Bir süre yurt odasının beyaz tavanına bakıp düşüncelere dalmış olan Hoseok oda arkadaşının gelmesini bekliyordu. Sonunda tahta kapı kilidinin açılma kapının gıcırdama sesini duyduğunda yataktan zıpladı ve dairelerinin orasındaki ortak alana doğru hızlı adımlarla ilerleri.

"Namjoon-ah? Geldin mi?" Hoseok en yakın arkadaşlarından biri olan ve onunla aynı üniversitenin müzik bölümünde okuyan arkadaşına seslendi. "Hayır gelmedim.

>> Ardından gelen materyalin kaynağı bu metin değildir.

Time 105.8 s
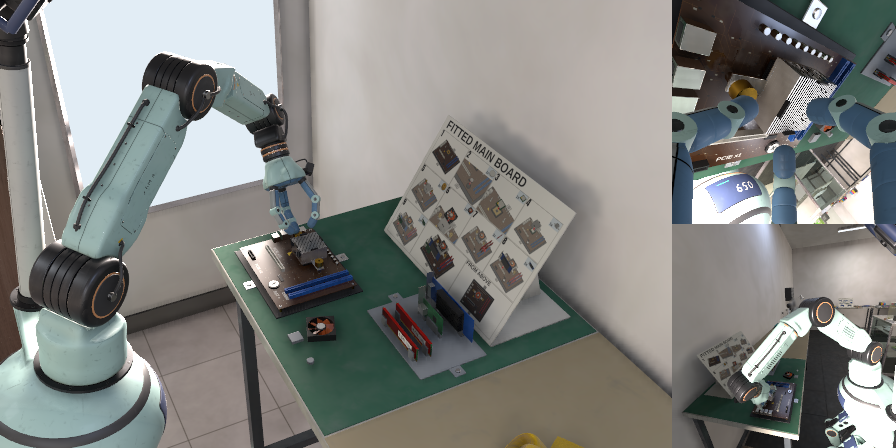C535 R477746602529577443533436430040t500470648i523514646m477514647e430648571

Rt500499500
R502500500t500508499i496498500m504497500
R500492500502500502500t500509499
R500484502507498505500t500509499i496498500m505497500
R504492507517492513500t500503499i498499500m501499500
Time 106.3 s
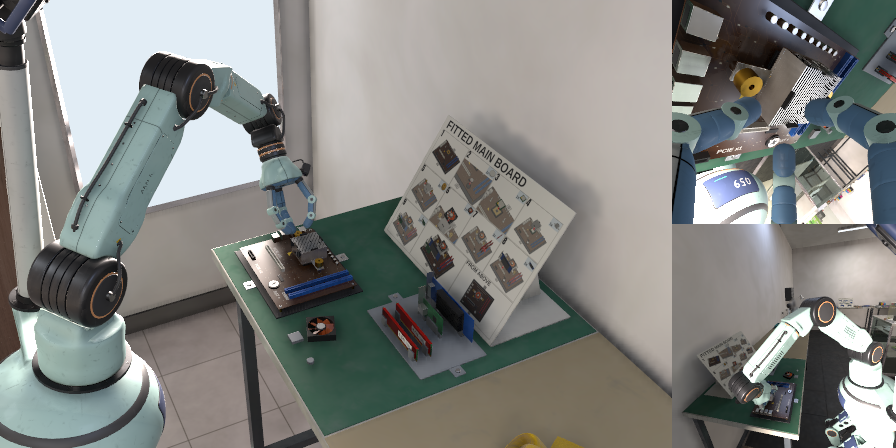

Hala rüya görüyorsun." dedi ilk olarak Hosoek'a aptal mısın bakışları atıp çantalarını koltuğun üzerine fırlatırken. "Sana bir şey sormalıyım." dedi Hoseok Namjoon'un laf sokmalarını görmezden gelerek.

"Hmm?" diye mırıldandı Namjoon sözlü cevap vermeye gerek duymayarak.

"Hyung Müzik departmanından Min Yoongi isminde birini tanıyor olma ihtimalin var mı?" sorusunun cevabını beklerken kısa bir an için düşünceli bir ifadeye bürünen Namjoon hatırlayamamış gibi başını iki yana salladı "Neye benziyor?"

"Kısa, beyaz tenli, siyah saçlı ve biraz kediye benziyor?" sözleri karşısında Namjoon'un ilk tepkisi gülmek olmuştu. "Bu işe yarar betimleme için çok teşekkürler Hoseok-ah." Sonrasında biraz ciddileşip düşünceli bir şekilde kafasını kaşıdı. Bunu ne zaman bir şey hatırlamaya çalışsa yapardı ve Hosoek ona düşünmesi için zaman verdi.

"Sanırım kimden bahsettiğini biliyorum. Sessiz ve yalnız takılan bir tip mi?" Hoseok buna ne cevap verse bilememişti, Yoongi'yi pek tanıdığı söylenemezdi sonuçta. Yine de ilk bakışta sevgi yumağına benzemediği de bir gerçekti. Bu nedenle soruya sadece omuz silkmekle yetindi. "Sanırım? Emin değilim." kısa bir duraksamadan sonra asıl sormak istediği sorulara geçti.

"İyi mi?"

"Kim olduğunu bile bilmiyorken bunu nasıl bilmemi bekliyorsun?" derken ki sorgulayıcı tınısı sesine yansımıştı.

"Aynı dersleri alıyorsunuz. Nasıl hiçbir fikrin olmaz? Her akşam müzik öğrencilerinin ne kadar yeteneksiz olduklarından yakınıp durduğuna göre onun hakkında da bir şeyler biliyor olmalısın. Nasıl bu konuda hiçbir fikrin olmaz ki?" Namjoon ellerini suçsuzmuş gibi havaya kaldırdı. " Demek ki sınıfta hiç parçalarını çalmıyor ve kendini göstermiyor. Kendi soruna kendin cevap vermiş oldun." Arkadaşının ne demek istediğini anlayamamış olan Hoseok tek kaşını havaya kaldırdı.

"İyi olsaydı çıkıp bunu kanıtlamış olurdu. Demek ki değil." her zamanki gibi bilge ve kendinden emin konuşan Namjoon bu sefer yanılmıştı.

Hoseok nefesinin altından "Pek sanmıyorum." diye mırıldandı.

Yoongi-

Yaklaşık bir saattir odanın her tarafını tek tek aramış olan Yoongi hala flash belleğini bulamıyordu.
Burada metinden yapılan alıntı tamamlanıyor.